- Criminal charge: bribery
- Penalty: 40 months in prison

= Patrick W. Boyd =

US Air Force officer

Patrick W. Boyd is an Air Force Master Sergeant who pleaded guilty to accepting bribes when he served in Afghanistan.
Prosecutors estimated he accepted $130,000 in bribes from Afghan contractors.
Major Christopher P. West also faced bribery charges.
The two men were arrested on August 26 and August 27, 2008.
Four Afghans who were alleged to have been among those who issued the bribes were tricked into entering the US on August 25, 2008.

Boyd, West, and another GI Charles W. Patton, pled guilty in June 2009.
The bribery took place when Boyd and West were deployed to Afghanistan in 2004 and 2005.
Patton, who wasn't deployed to Afghanistan, pleaded guilty to receiving and hiding cash from West.
In October 2009 Sergeant Ana C. Chavez, who served at the base in 2005–2006, pleaded guilty to taking US$90,000 in bribe payments.

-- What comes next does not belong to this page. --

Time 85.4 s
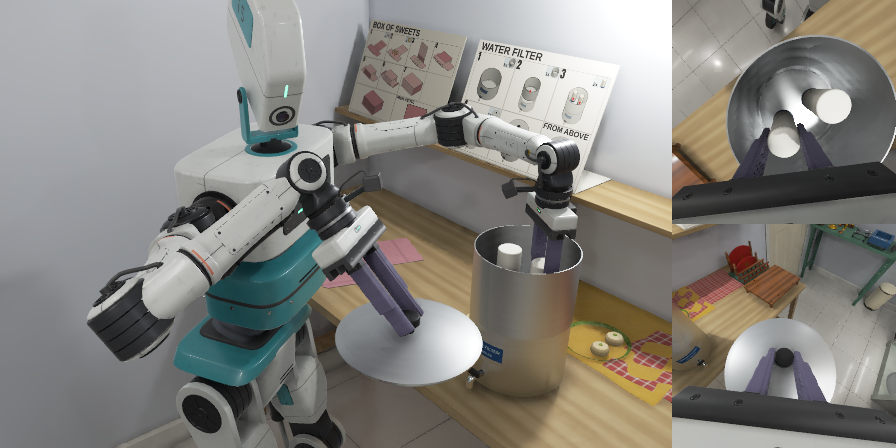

The men accused of bribery were: Assad John Ramin and Tahir Ramin, of AZ Corporation and Top's Construction, brothers who were joint citizens of Afghanistan and the USA; Noor Alam, owner of Northern Reconstruction Organization; and Abdul Qudoos Bakhshi of Naweed Bakhshi Company.

In December 2011 Boyd was sentenced to 40 months in prison, one year of supervised release, and $130,000 in restitution.